J&J neuroscience chief advocates "open" R&D program

One of the most hotly debated issues in R&D circles revolves around the big research silos Big Pharma and quite a few biotechs have built around their IP. Desiring to keep a solid grasp on their product rights, companies have understandably constructed some solid patent walls to keep their property safe from predators. And researchers are known for keeping information on new programs close to the vest. But that process has also inhibited the cross fertilization of ideas, and some pioneers have been calling for a new approach to R&D that takes down some of those walls so that better progress can be made on new drugs.

Husseini Manji, J&J's ($JNJ) worldwide chief of neuroscience research, is voting for a much more open platform for his field.
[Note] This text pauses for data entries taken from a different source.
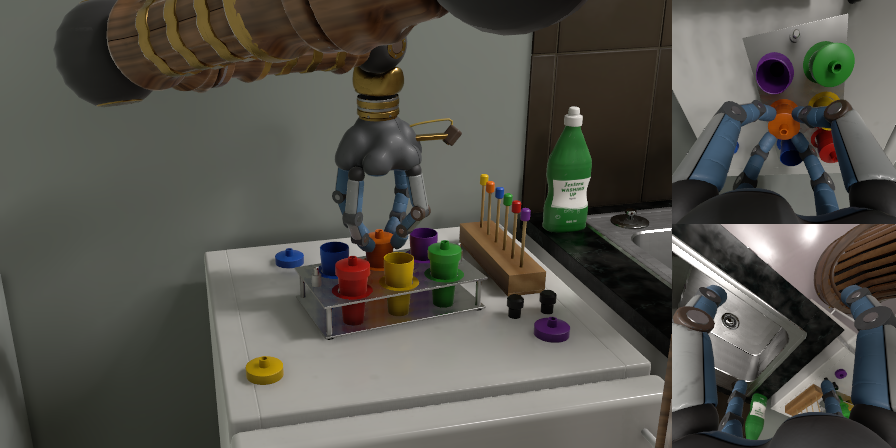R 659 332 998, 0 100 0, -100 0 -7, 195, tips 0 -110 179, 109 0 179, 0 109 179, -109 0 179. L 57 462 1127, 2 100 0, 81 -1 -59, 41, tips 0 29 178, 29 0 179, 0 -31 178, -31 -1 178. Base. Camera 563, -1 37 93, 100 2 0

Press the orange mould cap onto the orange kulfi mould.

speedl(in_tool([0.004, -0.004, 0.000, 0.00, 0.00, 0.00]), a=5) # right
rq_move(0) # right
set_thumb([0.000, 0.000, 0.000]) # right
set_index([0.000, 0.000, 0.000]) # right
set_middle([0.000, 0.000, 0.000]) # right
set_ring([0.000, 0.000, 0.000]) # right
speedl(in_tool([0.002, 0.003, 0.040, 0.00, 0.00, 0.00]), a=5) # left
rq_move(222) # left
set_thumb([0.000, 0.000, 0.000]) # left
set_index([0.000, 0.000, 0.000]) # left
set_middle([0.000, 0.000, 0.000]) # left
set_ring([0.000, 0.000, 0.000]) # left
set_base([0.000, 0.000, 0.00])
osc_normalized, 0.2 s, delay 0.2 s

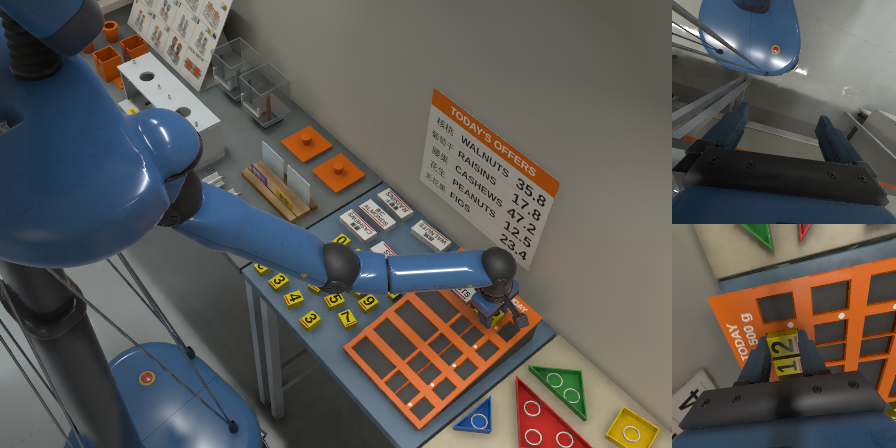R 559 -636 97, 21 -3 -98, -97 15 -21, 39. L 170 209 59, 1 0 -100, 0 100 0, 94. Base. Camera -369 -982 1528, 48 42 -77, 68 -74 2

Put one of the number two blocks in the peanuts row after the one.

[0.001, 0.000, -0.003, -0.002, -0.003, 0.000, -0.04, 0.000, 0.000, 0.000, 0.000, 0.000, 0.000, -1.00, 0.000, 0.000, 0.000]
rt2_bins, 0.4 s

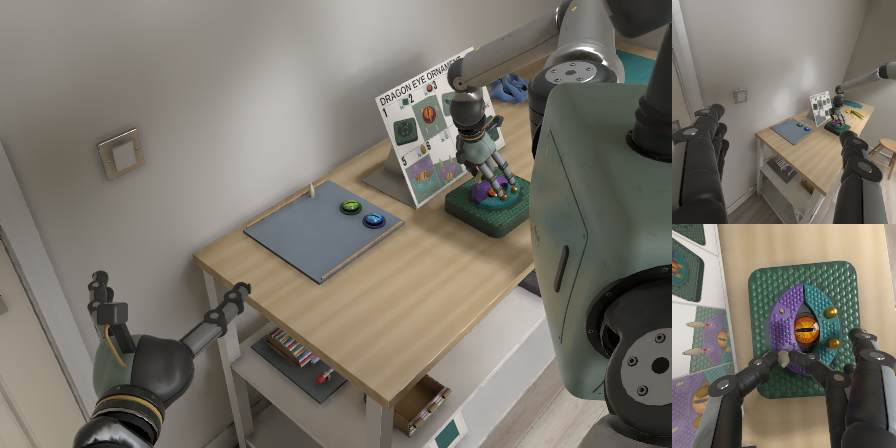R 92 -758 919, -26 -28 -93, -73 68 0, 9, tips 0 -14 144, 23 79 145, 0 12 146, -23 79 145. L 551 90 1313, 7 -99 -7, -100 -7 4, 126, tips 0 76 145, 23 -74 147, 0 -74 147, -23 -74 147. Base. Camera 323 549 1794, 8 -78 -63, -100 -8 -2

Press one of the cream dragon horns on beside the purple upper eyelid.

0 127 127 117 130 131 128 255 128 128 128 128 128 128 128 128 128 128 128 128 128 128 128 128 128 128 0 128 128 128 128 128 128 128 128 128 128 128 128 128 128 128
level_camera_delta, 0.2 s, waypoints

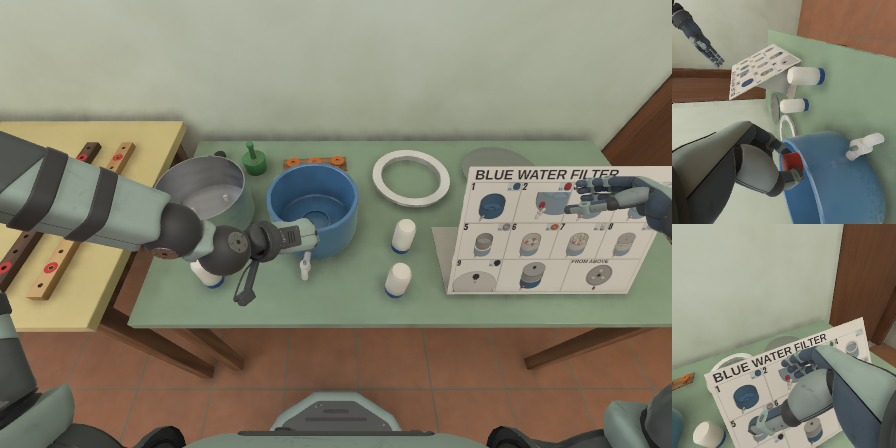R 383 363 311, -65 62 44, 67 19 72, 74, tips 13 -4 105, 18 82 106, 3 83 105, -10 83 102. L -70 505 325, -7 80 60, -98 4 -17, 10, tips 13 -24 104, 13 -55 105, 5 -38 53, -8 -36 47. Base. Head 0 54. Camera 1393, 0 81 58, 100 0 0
With big companies like GlaxoSmithKline ($GSK) and AstraZeneca ($AZN) either cutting back or eliminating the entire field from their pipelines, now more than ever every researcher--whether they're in the private sector, government or academia--needs to work together in order to address one of society's greatest unmet medical needs.

"Neuropsychiatric diseases are the most burdensome to society and among the most complex illnesses," Manji said in an interview with Dow Jones Newswires. "So business as usual in this disease area isn't going to work." So Mani is promoting a program called "One Mind for Research," which is trying to pool early-stage assets as well as a mountain of data to help propel programs through the clinic.

"Some of it would be completely open so that the data generated is available to everyone to benefit from," he adds. "This would pertain to what we call pre-competitive research. After that, the race would be on for companies to develop their own products."